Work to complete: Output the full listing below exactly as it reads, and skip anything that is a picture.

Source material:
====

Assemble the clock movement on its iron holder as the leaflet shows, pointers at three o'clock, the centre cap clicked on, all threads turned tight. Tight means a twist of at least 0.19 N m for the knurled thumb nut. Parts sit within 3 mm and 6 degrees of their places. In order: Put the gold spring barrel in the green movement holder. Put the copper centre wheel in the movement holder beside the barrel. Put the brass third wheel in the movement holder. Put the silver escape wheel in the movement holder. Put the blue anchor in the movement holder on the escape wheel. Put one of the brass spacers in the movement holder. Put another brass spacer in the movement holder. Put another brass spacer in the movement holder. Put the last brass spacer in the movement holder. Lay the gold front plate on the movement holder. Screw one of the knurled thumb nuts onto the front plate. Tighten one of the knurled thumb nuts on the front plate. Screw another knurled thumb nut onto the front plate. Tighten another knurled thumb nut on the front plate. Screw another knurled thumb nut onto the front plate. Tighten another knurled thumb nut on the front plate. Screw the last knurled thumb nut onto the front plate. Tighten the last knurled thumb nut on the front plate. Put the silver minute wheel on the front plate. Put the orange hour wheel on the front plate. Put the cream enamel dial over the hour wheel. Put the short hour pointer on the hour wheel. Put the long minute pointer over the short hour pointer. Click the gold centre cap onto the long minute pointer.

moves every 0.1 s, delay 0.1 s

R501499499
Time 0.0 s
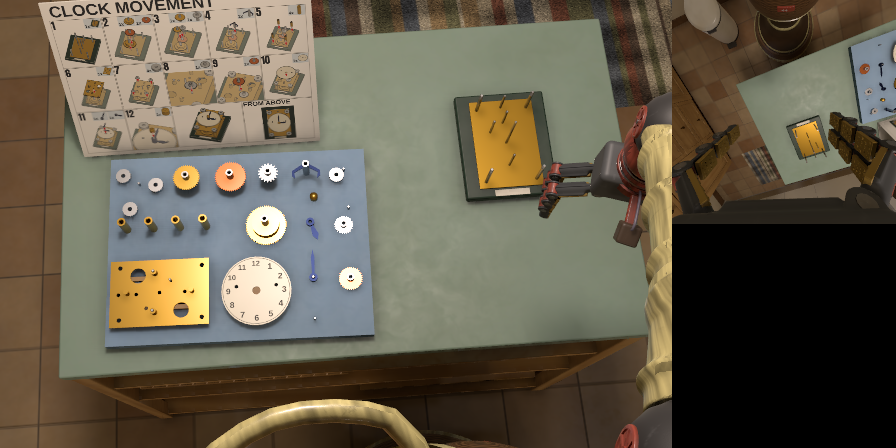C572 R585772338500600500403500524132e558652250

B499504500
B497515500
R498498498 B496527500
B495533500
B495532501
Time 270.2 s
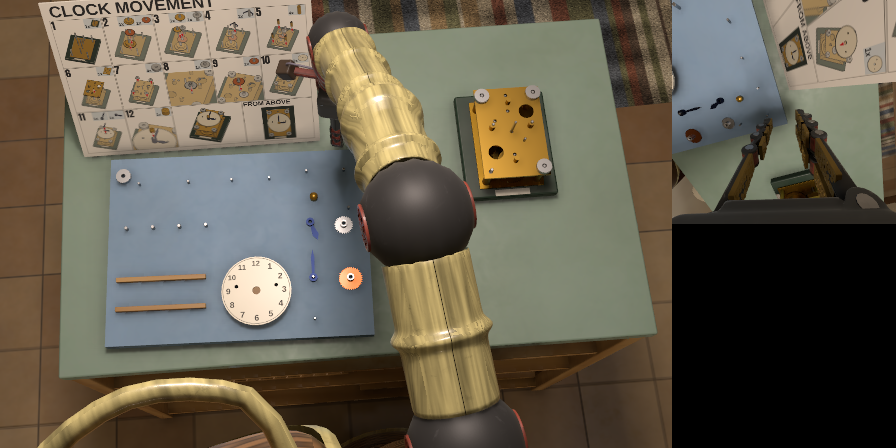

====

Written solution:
Assemble the clock movement on its iron holder as the leaflet shows, pointers at three o'clock, the centre cap clicked on, all threads turned tight. Tight means a twist of at least 0.19 N m for the knurled thumb nut. Parts sit within 3 mm and 6 degrees of their places. In order: Put the gold spring barrel in the green movement holder. Put the copper centre wheel in the movement holder beside the barrel. Put the brass third wheel in the movement holder. Put the silver escape wheel in the movement holder. Put the blue anchor in the movement holder on the escape wheel. Put one of the brass spacers in the movement holder. Put another brass spacer in the movement holder. Put another brass spacer in the movement holder. Put the last brass spacer in the movement holder. Lay the gold front plate on the movement holder. Screw one of the knurled thumb nuts onto the front plate. Tighten one of the knurled thumb nuts on the front plate. Screw another knurled thumb nut onto the front plate. Tighten another knurled thumb nut on the front plate. Screw another knurled thumb nut onto the front plate. Tighten another knurled thumb nut on the front plate. Screw the last knurled thumb nut onto the front plate. Tighten the last knurled thumb nut on the front plate. Put the silver minute wheel on the front plate. Put the orange hour wheel on the front plate. Put the cream enamel dial over the hour wheel. Put the short hour pointer on the hour wheel. Put the long minute pointer over the short hour pointer. Click the gold centre cap onto the long minute pointer.

moves every 0.1 s, delay 0.1 s

R501499499
Time 0.0 s
C572 R585772338500600500403500524132e558652250

B499504500
B497515500
R498498498 B496527500
B495533500
B495532501
Time 270.2 s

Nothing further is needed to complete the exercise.